第18回講演会


開催: 2007年8月25日 15:00~18:00
講師: 占部 浩一



物事を的確に判断したり、決断を下すときに注意すべき事項について、示唆に富む非常に重要な指摘が多数出された。

  1. 定量的データの落とし穴
    • 定量的なデータを示されると、つい信じ込んでしまう危険があるので注意しなければならない。
    • 平均値だけで判断すると大勢を見誤ることがある。時として最大値、最小値、分散などについても考える必要がある。
    • 時系列的なデータの推移については、特定の期間に限定した変化を見ると傾向を見誤る(騙される)ことがあるので、ある程度長い期間についてデータの推移を見守る必要がある。
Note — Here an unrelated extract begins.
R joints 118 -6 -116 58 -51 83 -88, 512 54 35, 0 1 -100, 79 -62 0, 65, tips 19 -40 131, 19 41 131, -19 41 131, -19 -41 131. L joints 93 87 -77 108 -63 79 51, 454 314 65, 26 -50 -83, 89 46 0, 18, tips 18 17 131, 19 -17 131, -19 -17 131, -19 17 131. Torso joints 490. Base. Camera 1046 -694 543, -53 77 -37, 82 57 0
    • 量については、それを測る尺度を明確にしなければならない。たとえば、「50杯も飲んだ」というとき、1杯の大きさはどの位かを明らかにしないと、それが多いのか少ないのかさえ本来は判断できない。
  2. 平等の落とし穴
    • 人間は「平等である」、と言っても、身長も体重も趣味も皆違う。
  3. 国際化の落とし穴
    • なぜ、今回のようなテーマが選ばれるのであろうか。皆、仲良く性善説に立脚した人生を送れば、無用な議論ではないか。我々を取り巻く環境が穏やかで平和だからと言って、世界中が皆穏やかで平和という訳ではない。自己の利益のためには、他人はどうでも良い、という考えは幾らでも横行するのが世界の現状である。グローバリゼーションが進行し海外との交流が増すと、国内でしか通用しないあいまいな議論の仕方では海外と対等に付合えない。誰でも納得できる、「論理的思考」に基づく定量的な説得性のある説明ができなければならない。そのためには、各種データをよく整理して保存し、適切な解釈ができ、いつでも取り出せるような準備を常日頃、心掛ける必要がある。
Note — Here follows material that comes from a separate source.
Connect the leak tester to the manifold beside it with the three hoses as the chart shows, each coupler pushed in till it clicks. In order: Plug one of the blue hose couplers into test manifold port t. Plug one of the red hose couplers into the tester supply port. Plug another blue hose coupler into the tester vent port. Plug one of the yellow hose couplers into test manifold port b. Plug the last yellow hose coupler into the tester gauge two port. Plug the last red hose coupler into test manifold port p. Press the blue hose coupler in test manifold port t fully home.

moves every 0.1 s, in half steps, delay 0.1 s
    • 日本は海外との摩擦解消のため、譲歩して丸く収める傾向がある。それでは、複数国から相矛盾する要求を突きつけられたらどうするのか。A国を立てればB国から文句を言われ、それではとばかりB国を立てればA国から文句を言われる。要は、どこから何を言われようと、正しいことは正しい、不正は不正だと、筋を通さなければならない。
    • 靖国神社参拝に外国が口を挟むのは理不尽である。我が国の国内問題である、と断固はねつけ、口を挟むな、と政治家、マスコミ、国民が毅然と対処せずにあいまいな態度をとることは理屈に合わない、おかしいことだ。
    • 養老孟司が、「日本人は好戦的な国民だ、わずか60年でその本質が変わるとは思えない」と言っているそうである。その根拠は何か?アジアでも、日本が持たない核兵器を持つ国はいくつかあるし、日本より好戦的な国はいくらでもある。また、肉食の欧米諸国の方が日本より好戦的ではないか。むしろ、日本は島国で争いを好まない、性善説に立つ温和な国民である。
  4. その他
    • 欧米がLogical Thinking(論理思考)の重要性を指摘すればそれになびき、逆に欧米が「論理の時代は過ぎた、情緒の時代だ」と言えばまたそれになびく。何が本質か、周囲に惑わされない「定見」を持つことが重要である。
    • 神、霊の存在を否定するなら、その根拠を示さなければ、意味がない。
    • 閉鎖的集団の特徴は、離脱者を徹底的に攻撃することである。